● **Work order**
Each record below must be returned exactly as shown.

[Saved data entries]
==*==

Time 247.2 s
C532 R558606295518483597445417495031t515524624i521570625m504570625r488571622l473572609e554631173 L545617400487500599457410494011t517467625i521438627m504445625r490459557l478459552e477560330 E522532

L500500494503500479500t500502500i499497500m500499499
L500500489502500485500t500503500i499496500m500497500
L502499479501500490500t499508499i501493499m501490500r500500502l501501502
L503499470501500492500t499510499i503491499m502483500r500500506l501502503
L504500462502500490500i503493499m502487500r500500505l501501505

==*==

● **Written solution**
Time 247.2 s
C532 R558606295518483597445417495031t515524624i521570625m504570625r488571622l473572609e554631173 L545617400487500599457410494011t517467625i521438627m504445625r490459557l478459552e477560330 E522532

L500500494503500479500t500502500i499497500m500499499
L500500489502500485500t500503500i499496500m500497500
L502499479501500490500t499508499i501493499m501490500r500500502l501501502
L503499470501500492500t499510499i503491499m502483500r500500506l501502503
L504500462502500490500i503493499m502487500r500500505l501501505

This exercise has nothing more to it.